Acte III Le manque et l'oubli

36 5 0
                                    

Je demeurai longtemps dans cette allégresse infinie, mais l'heure vint où j'en sortis. Nous étions alors de retour là où tout avait commencé ; nous logions à proximité de l'embranchement qui noua nos destinées. Une douleur naquit, telle une élongation, une grimace. J'en connaissais la raison. Ce n'était pas de sa faute, elle n'y pouvait absolument rien. Je l'aimais toujours, comme au premier jour. Seulement, l'éternité se faisait longue et le temps me manquait. Je voulais avoir du temps. Je voulais voir ce crépuscule passer et l'aube poindre. Je voulais voir la suite des événements. Et avant tout, je voulais parler à ma famille, je voulais les revoir en mouvement. Ces sons continus dans le lointain, imperceptibles, ces statues, leurs voix figées sur une note, tout cela m'avait enthousiasmé ; à présent le silence de la rue m'était devenue insoutenable, il m'agaçait. J'avais la sensation qu'une immensité terrible s'était formée, un fossé entre nous et le reste de l'humanité... Et était-ce vrai ?
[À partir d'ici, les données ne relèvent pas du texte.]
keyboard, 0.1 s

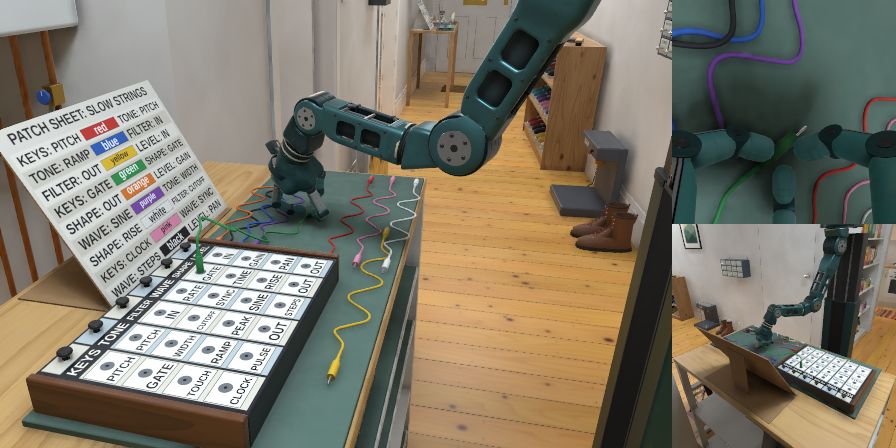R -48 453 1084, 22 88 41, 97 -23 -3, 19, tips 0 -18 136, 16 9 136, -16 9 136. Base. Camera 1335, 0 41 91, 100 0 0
Je ne parvins pas à lui cacher mon trouble. Peut-être mes bras ont tremblé, peut-être mon visage me trahissait. Elle me questionna et je ne pus lui dissimuler quoi que ce soit. Sa réaction, je ne la reconnus pas ; je la vis se faner, se perdre dans le bas-côté. Je me précipitai aussitôt sur elle, l'étreignis, lui implorai en sanglots de me pardonner. Elle se ressaisit et me dit enjouée :

- « Allons-nous amuser un peu, allons tout renverser ! Ce sera notre grande lune de miel, un moment qu'on ne pourra pas répéter. »

Elle m'entraîna alors dans une course folle, effrénée, comme si les heures étaient comptées. Oh ! nous en avons fait des choses bizarres ! Nous en avons déculotté des têtes couronnées, nous en avons brisé des trônes sacrés, nous en avons souillé des temples de haine. Il y avait dans ces mises en scène ridicules, dans ces profanations égayées une volonté révolutionnaire désespérée. Nous marquions la Terre de l'empreinte inaltérable de notre amour, nous nous moquions des conséquences qui jamais ne viendraient ; nous dévorions l'univers et la vie, nous vivions notre égoïsme entrelacé. S'il avait fallu détruire le monde pour notre bon plaisir, nous n'aurions pas hésité.

Les souvenirs étaient nos constellations. Devant le crépuscule de paysages sans cesse renouvelés et réinventés, nous brûlions d'une passion emportée, plus ardente encore qu'auparavant. L'ère de diamant après l'âge d'or. J'oubliais le tourment, j'oubliais les doutes, j'oubliais également qu'elle n'arrivait pas à se duper. Sous le bouquet d'un feu d'artifice suspendu, j'oubliais son chant du cygne.